Trump has won three of four early voting states, roiling a party divided over the prospect of the brash billionaire becoming its nominee. Late Sunday, Nebraska’s Ben Sasse became the first sitting Republican senator to say explicitly that he would not back Trump if he does win the nomination.
“If Trump becomes the Republican nominee my expectation is that I’ll look for some 3rd candidate — a conservative option, a constitutionalist,” Sasse wrote on Twitter.
The Duke debate seeped into the Democratic contest, as Vermont Sen. Bernie Sanders also lashed out on Twitter: “America’s first black president cannot and will not be succeeded by a hatemonger who refuses to condemn the KKK.”
Asked about the issue on Monday, Trump said he had disavowed Duke and asked, “How many times do I have to continue to disavow people.”
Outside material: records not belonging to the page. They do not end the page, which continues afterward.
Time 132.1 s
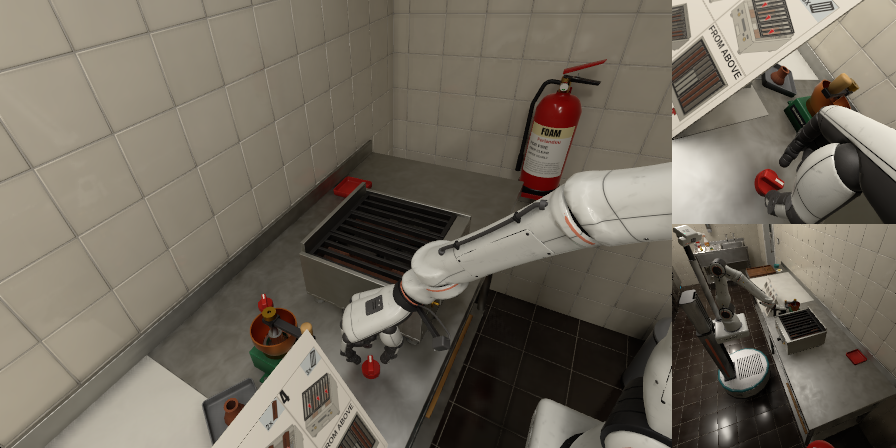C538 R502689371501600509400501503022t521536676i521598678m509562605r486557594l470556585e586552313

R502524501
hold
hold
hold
In a phone-in interview with NBC’s “Today” show, the real estate mogul was asked about earlier remarks in interviews where he had seemed to stop short of disavowing Duke.
He said the questioner in the earlier interview had asked about Duke and various “other groups,” saying he had difficulty with an earpiece he was wearing for the phone-in interview and didn’t want to disavow groups whose identity he didn’t know. Trump also said he had clearly made separation with Duke over the weekend in posts on Twitter and Facebook.
Hillary Clinton re-tweeted Sanders’ message. She scored a lopsided victory in South Carolina the day before, fueled by a huge advantage among African-Americans, a key Democratic constituency that will also play a dominant role in several Super Tuesday states.
Clinton turned her attention to the Republican field, all-but-ignoring rival Sanders from campaign events in Massachusetts on Monday.
“What we can’t let happen is the scapegoating, the flaming, the finger pointing that is going on the Republican side,” she told voters gathered in Springfield, Massachusetts. “It really undermines our fabric as a nation. So, I want to do everything I can in this campaign to set us on a different course.”
The latest shake up in the GOP race comes as attention shifts to the South, where the region will dominate on Super Tuesday — March 1 — and the weeks beyond.
Trump holds commanding leads across the region, with the exception of Cruz’s home state of Texas, a dynamic that puts tremendous pressure on Rubio and Cruz as they try to outlast each other and derail Trump.
Trump mocked the Republican establishment and his flailing rivals. “It’s amazing what’s going on,” he told NBC, calling his campaign a “movement.”